Missing CRS metadata

If gdf.crs is None, do not use .to_crs() yet. First assign the correct existing CRS with .set_crs(), then reproject if needed.

gdf = gdf.set_crs("EPSG:4326")
gdf_proj = gdf.to_crs("EPSG:32633")

Both layers must use the same CRS for distance calculations

If you calculate distance between two layers, align both to the same projected CRS first.

layer1 = layer1.to_crs("EPSG:32633")
layer2 = layer2.to_crs("EPSG:32633")

Multipolygon and multiline geometries

Multipart geometries still work with .area and .length.
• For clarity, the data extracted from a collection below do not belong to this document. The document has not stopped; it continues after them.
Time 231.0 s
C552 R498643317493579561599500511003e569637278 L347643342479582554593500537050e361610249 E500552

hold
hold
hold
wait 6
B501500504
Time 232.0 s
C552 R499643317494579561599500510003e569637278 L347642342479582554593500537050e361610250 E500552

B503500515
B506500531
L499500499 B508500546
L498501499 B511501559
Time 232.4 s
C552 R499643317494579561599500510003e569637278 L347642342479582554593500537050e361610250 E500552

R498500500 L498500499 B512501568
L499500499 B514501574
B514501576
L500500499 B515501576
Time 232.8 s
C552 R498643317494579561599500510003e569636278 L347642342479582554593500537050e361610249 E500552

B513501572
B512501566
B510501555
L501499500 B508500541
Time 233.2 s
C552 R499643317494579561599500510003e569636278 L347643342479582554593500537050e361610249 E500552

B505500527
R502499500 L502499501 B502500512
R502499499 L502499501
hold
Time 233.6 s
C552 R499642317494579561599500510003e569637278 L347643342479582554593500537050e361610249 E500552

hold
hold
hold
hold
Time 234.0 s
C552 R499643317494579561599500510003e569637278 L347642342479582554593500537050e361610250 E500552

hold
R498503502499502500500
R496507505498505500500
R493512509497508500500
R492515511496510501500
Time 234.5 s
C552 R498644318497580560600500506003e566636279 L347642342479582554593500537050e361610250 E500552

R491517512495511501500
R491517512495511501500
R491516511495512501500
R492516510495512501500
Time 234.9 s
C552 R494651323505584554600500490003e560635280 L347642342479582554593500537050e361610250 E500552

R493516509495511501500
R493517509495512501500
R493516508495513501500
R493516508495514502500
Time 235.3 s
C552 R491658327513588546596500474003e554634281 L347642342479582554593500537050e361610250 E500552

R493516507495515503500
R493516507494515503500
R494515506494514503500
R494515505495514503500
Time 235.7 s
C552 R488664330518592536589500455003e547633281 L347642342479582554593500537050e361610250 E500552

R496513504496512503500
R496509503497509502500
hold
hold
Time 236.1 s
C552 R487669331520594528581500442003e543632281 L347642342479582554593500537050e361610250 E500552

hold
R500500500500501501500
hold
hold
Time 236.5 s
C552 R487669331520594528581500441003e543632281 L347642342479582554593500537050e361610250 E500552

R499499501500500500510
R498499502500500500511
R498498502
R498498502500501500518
The result is the total area or total length of the full geometry.

Large study areas need careful CRS selection

A single local projected CRS may work well for one city or region but perform poorly across a continent. If you are measuring over large areas, choose a CRS designed for that extent and purpose. For some large-extent workflows, a geodesic approach may be more appropriate than using one projected CRS for everything.

Geometry validity can affect results

Invalid polygons can produce unreliable area values. If results look wrong, check geometry validity.

invalid = ~gdf.geometry.is_valid
print(gdf[invalid])

If needed, repair invalid geometries before measurement.

Internal links

For the CRS background behind this workflow, see Geographic vs Projected CRS in GeoPandas.

If you need the reprojection step itself, read How to Reproject Spatial Data in Python (GeoPandas).

For line-specific measurement workflows, see How to Calculate Line Length in GeoPandas.

If your numbers still look incorrect, check Why GeoPandas Area or Distance Values Are Wrong.

FAQ

How do I calculate area in GeoPandas in square meters?

Reproject your polygon layer to a projected CRS that uses meters, then use .area.

gdf_proj = gdf.to_crs("EPSG:32633")
gdf_proj["area_m2"] = gdf_proj.area

Why is GeoPandas giving incorrect area or distance values?

The most common reason is that your data is in a geographic CRS such as EPSG:4326. In that case, coordinates are in degrees, so area and distance calculations are not in meters.

What CRS should I use to calculate distance in GeoPandas?

Use a projected CRS appropriate for your study area. For regional work, a local UTM zone is often a practical choice. For country-scale or area-focused analysis, a national or equal-area CRS may be better.

Do both GeoDataFrames need the same CRS for .distance()?

Yes. Both layers should be in the same projected CRS before running .distance() or nearest-distance workflows.

Can I calculate area directly in EPSG:4326?

You can, but the result will not be a reliable real-world area measurement. For correct values, reproject first.